How does ARA-290 compare to BPC-157 for tissue repair research?

Both peptides are used in tissue-repair research but target different machinery and different tissues. ARA-290 acts via the innate repair receptor (EPOR + CD131) and is best-characterised in peripheral-nerve, corneal, and ischemic-tissue research. BPC-157 acts through a multi-pathway mechanism involving nitric oxide synthase modulation and VEGF upregulation, and is best-characterised in tendon, ligament, gut mucosal, and muscle research. Some protocols combine the two peptides to recruit complementary repair pathways.

What is sarcoidosis-associated small-fiber neuropathy and why is ARA-290 orphan-designated for it?

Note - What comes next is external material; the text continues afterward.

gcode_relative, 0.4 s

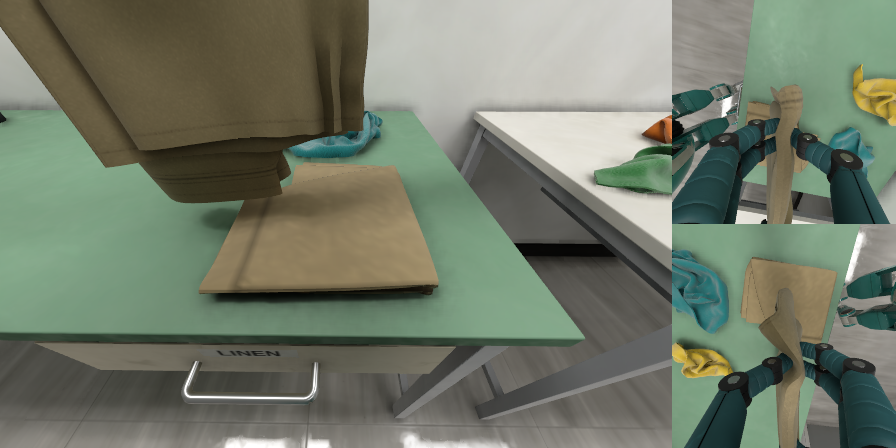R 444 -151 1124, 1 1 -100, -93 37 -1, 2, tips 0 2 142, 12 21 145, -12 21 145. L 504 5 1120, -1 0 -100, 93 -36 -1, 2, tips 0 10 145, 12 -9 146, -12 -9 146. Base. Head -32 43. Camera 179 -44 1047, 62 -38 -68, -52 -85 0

Sarcoidosis is a granulomatous inflammatory disease that produces a debilitating small-fiber neuropathy (SFN) in a substantial fraction of affected patients. ARA-290 holds US FDA and EU EMA orphan-drug designation for sarcoidosis-associated SFN, reflecting the rarity of the indication and the absence of other targeted treatments. The orphan designation supports clinical research but does not constitute approval — ARA-290 is investigational at the time of this writing.

What is the standard research dose for ARA-290?

Published Phase 2 clinical trials have used 2–4 mg subcutaneous daily for diabetic neuropathy and sarcoidosis-associated SFN. Preclinical animal studies have used wider dose ranges depending on model and tissue. Researchers should determine dose ranges from peer-reviewed literature appropriate to their specific protocol.

Does ARA-290 require special handling because of the disulfide or acyl modifications?

No. ARA-290 is an unmodified linear 11-amino-acid peptide with no disulfide bridge, no fatty-acid acylation, and no PEGylation. Reconstitution and handling are straightforward — gentle swirling dissolves the lyophilized powder within ~1 minute. Compare this to structurally complex peptides like cagrilintide (acyl chain + disulfide), semaglutide (acyl chain), or insulin-class peptides where reconstitution requires longer equilibration.